REPUBLIKA.CO.ID, JAKARTA -- Putusan Mahkamah Konstitusi (MK) menjadikan rekaman penyadapan atas mantan ketua DPR, Setya Novanto oleh Maroef Sjamsoeddin menjadi ilegal. Sehingga rekaman itu tidak bisa dijadikan sebagai barang bukti di persidangan.

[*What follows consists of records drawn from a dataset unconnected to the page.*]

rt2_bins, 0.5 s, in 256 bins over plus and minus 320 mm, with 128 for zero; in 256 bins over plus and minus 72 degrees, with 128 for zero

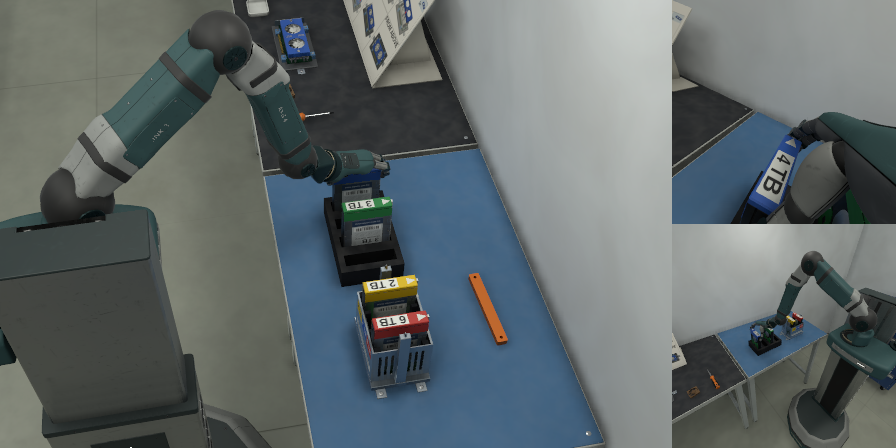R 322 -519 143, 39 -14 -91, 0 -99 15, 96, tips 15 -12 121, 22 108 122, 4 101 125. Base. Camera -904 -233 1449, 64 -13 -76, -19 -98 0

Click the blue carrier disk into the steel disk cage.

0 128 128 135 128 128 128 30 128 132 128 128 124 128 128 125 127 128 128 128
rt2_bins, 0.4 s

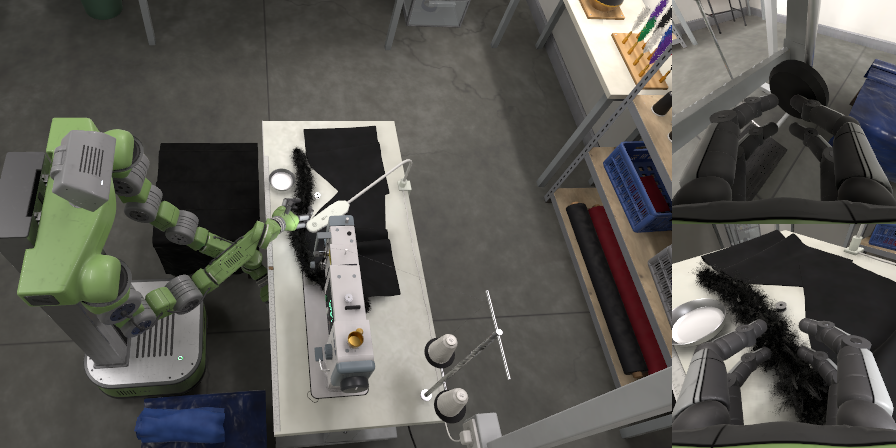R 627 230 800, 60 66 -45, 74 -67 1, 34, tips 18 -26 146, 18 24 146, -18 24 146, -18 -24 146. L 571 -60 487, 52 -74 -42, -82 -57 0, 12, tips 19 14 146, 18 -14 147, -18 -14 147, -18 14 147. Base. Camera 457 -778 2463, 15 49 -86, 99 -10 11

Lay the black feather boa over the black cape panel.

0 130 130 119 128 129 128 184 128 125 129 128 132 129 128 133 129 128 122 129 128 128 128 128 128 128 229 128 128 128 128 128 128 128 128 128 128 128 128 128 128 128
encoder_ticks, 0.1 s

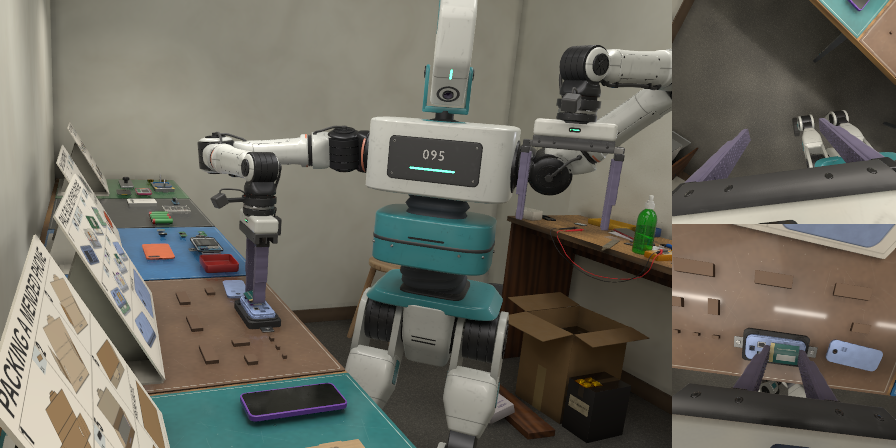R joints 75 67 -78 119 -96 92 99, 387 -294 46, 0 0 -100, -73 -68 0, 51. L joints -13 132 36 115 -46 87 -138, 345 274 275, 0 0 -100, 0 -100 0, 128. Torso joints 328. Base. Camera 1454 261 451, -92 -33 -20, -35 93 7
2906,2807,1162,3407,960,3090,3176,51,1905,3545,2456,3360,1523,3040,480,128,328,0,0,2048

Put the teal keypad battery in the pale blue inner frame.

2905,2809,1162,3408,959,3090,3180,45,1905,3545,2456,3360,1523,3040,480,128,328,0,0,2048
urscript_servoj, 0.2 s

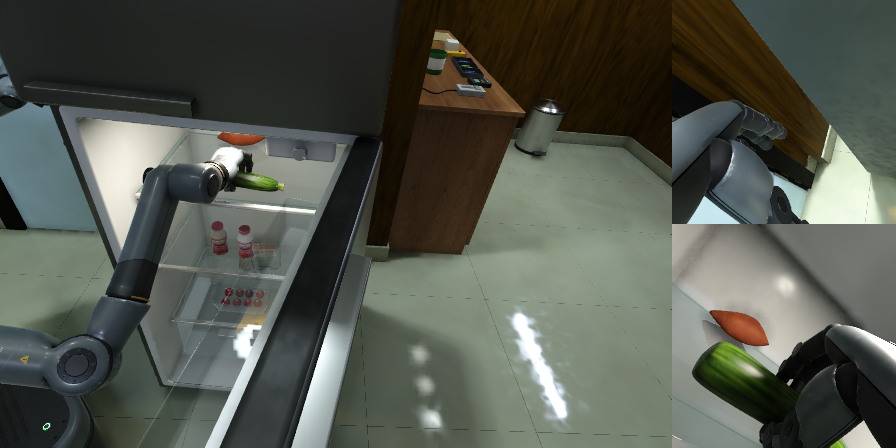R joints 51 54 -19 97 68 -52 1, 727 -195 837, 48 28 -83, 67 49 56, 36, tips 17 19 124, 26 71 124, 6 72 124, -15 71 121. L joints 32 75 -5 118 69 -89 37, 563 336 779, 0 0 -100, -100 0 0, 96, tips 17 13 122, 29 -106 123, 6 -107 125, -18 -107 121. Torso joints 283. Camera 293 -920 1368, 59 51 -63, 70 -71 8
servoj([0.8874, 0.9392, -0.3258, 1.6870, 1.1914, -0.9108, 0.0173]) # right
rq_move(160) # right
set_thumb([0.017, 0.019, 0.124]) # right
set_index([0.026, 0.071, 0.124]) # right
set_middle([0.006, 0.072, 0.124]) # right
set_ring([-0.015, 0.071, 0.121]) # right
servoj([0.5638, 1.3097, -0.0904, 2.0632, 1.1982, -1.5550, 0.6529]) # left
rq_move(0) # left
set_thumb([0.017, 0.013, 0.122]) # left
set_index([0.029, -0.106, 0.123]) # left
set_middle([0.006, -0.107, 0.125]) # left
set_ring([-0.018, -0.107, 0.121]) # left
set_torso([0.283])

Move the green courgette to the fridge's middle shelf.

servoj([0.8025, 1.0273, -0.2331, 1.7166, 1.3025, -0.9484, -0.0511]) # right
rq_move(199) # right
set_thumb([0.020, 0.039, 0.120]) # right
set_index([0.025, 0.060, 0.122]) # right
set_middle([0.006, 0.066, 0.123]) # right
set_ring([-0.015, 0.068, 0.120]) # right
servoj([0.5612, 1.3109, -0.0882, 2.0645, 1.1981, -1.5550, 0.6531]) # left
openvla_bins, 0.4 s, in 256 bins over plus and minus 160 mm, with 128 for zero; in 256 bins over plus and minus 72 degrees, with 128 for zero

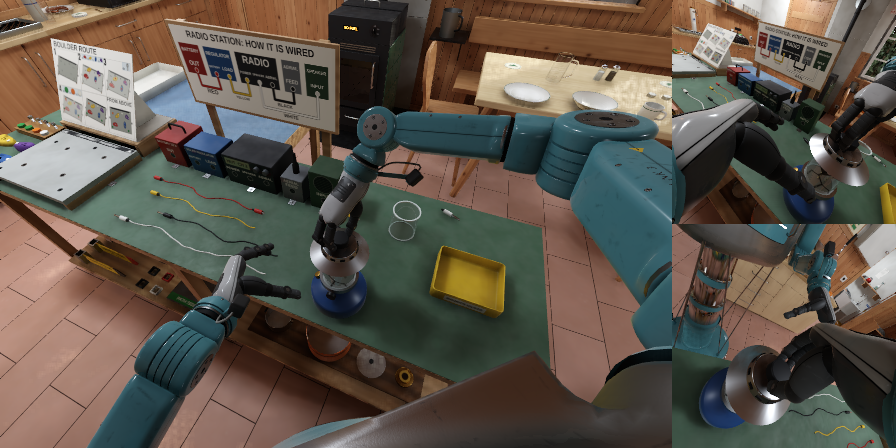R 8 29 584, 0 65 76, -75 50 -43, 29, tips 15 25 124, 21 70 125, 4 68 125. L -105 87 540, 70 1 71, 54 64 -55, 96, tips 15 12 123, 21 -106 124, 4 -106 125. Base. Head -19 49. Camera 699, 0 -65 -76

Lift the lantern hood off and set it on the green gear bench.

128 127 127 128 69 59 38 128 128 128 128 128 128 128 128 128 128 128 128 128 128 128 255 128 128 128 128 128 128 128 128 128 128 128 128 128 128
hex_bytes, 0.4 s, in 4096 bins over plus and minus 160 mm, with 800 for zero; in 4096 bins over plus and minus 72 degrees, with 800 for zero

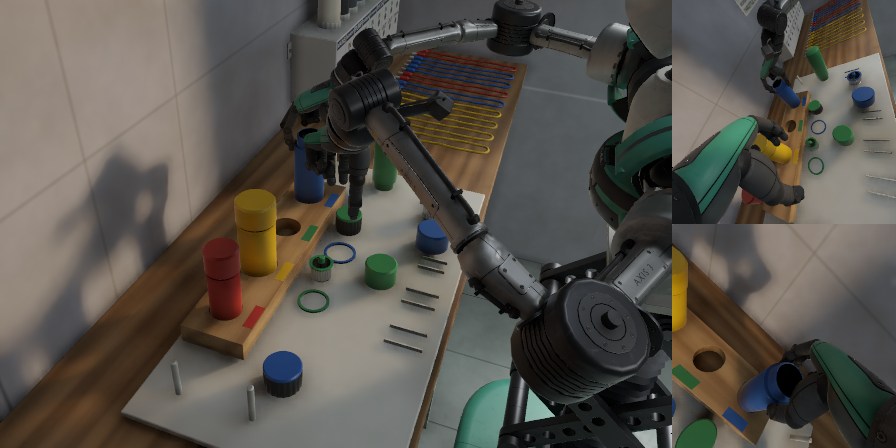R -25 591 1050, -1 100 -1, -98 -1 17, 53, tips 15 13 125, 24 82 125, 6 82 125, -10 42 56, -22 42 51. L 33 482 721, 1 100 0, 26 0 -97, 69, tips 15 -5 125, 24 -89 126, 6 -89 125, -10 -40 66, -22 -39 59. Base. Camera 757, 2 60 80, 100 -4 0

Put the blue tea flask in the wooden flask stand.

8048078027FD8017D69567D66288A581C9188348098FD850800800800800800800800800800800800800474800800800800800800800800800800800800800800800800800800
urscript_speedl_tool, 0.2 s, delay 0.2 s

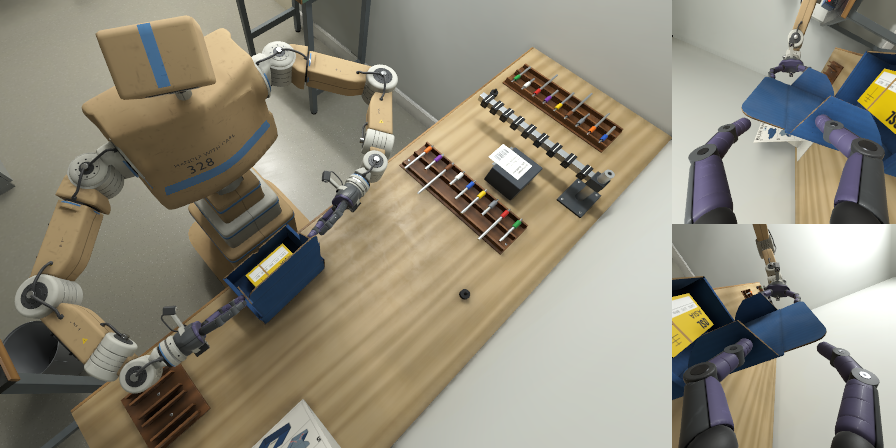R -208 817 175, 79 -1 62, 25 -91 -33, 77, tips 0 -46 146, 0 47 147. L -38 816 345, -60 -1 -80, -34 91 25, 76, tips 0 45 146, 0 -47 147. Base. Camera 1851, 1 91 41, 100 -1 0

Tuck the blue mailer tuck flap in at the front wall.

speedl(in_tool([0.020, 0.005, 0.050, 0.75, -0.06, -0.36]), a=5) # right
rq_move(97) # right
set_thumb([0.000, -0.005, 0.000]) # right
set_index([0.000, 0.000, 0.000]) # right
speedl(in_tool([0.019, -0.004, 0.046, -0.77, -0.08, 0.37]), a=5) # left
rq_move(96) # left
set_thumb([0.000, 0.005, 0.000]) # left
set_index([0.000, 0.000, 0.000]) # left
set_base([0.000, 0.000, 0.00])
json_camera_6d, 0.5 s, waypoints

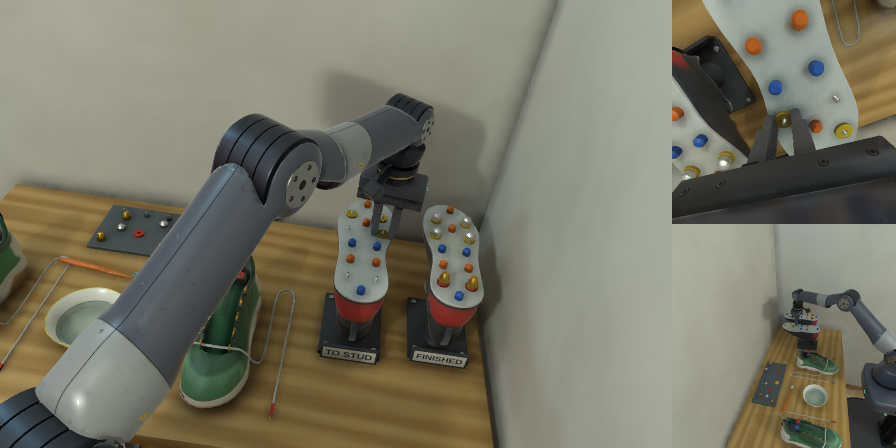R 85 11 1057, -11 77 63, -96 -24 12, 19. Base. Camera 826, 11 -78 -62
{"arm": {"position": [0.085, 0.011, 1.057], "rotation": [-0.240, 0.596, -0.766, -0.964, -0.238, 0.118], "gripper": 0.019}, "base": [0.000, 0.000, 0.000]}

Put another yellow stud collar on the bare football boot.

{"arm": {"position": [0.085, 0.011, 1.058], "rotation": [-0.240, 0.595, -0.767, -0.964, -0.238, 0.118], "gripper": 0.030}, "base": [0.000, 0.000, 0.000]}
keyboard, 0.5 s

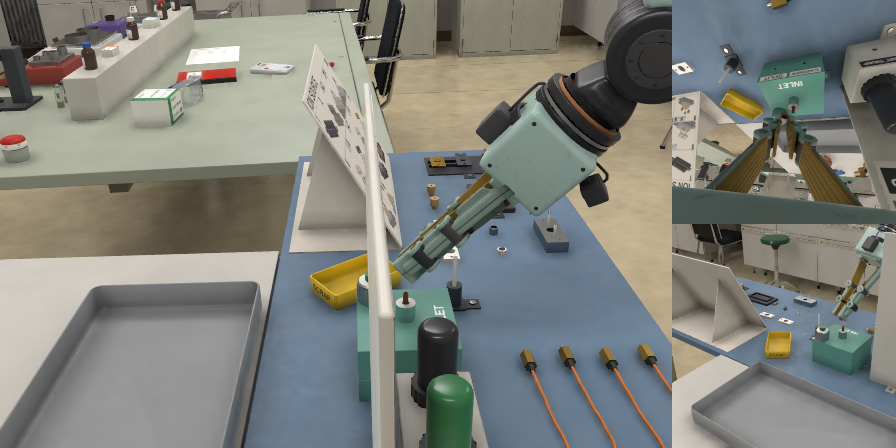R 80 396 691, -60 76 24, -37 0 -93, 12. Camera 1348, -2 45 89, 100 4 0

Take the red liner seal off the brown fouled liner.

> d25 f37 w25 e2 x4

Mahkamah Konstitusi (MK) mengabulkan sebagian permohonan uji materi Undang Undang Nomor 11 Tahun 2008 tentang Informasi dan Transaksi Elektronik (UU ITE), dan Undang-Undang Nomor 20 Tahun 2001 tentang Perubahan Atas Undang-Undang Nomor 31 Tahun 1999 Tentang Pemberantasan Tindak Pidana Korupsi (UU Tipikor) yang diajukan Ketua Umum Partai Golkar itu. Uji materi UU ITE menyangkut Pasal 5 ayat (1) dan Pasal 44 huruf b. Kedua pasal itu mengatur ketentuan informasi dan atau dokumen elektronik berikut hasil cetaknya sebagai alat bukti hukum yang sah dan ketentuannya yang bisa dijadikan alat bukti penyidikan, penuntutan dan pemeriksaan penegak hukum.
Adapun UU Tipikor, pemohon mengajukan uji materi Pasal 26A yang mengatur ketentuan alat bukti yang sah sebagaimana dimaksud Pasal 188 ayat (2) Undang-Undang Nomor 8 Tahun 1981 tentang Hukum Acara Pidana. “Mengabulkan permohonan pemohon untuk sebagian,” kata Ketua Majelis Hakim Konstitusi Arief Hidayat saat membaca amar putusan Mahkamah di Gedung Mahkamah Konstitusi, Jakarta Pusat, Rabu (7/6).
MK menyatakan, informasi elektronik sebagaimana diatur UU ITE dan UU Tipikor tidak mempunyai kekuatan hukum yang mengikat, selama frasa informasi elektronik dan atau dokumen elektronik dan atau hasil cetaknya sebagaimana diartikan sebagai alat bukti yang sah sesuai dengan hukum acara yang berlaku di Indonesia. Hakim Konstitusi lainnya, Manahan MP Sitompul, menerangkan tidak semua pihak dapat melakukan penyadapan. Hal itu, kata dia menerangkan, ada kekurangan peraturan yang ada di Indonesia mengenai penyadapan.
“Untuk melengkapi hal itu, dalam pertimbangan Mahkamah yang termasuk di dalamnya tidak semua orang bisa melakukan penyadapan, maka pemberlakuan bersyarat dalam UU ITE beralasan hukum,” ucap dia.
MK menegaskan dalam pemberlakuan penyadapan, harus sesuai dengan peraturan yang berlaku yaitu atas permintaan penegak hukum sebagaimana diatur dalam UU ITE. Dengan kata lain rekaman ‘Papa Minta Saham’ yang dijadikan senjata Kejaksaan Agung gugur dengan sendiri. Sebab, rekaman itu dinilai tidak memenuhi unsur dan direkam tidak atas permintaan penegak hukum
Putusan MK tersebut disertai dengan dissenting opinion (pendapat yang berbeda) dua dari sembilan majelis hakim konstitusi. Mereka adalah hakim konstitusi I Dewa Gede Palguna dan hakim konstitusi Suhartoyo. Salah satu majelis hakim konstitusi, Palguna, menyatakan pemohon tidak mempunyai kedudukan hukum dalam mengajukan uji materi UU ITE dan UU KPK sebab pemohon merupakan anggota DPR RI.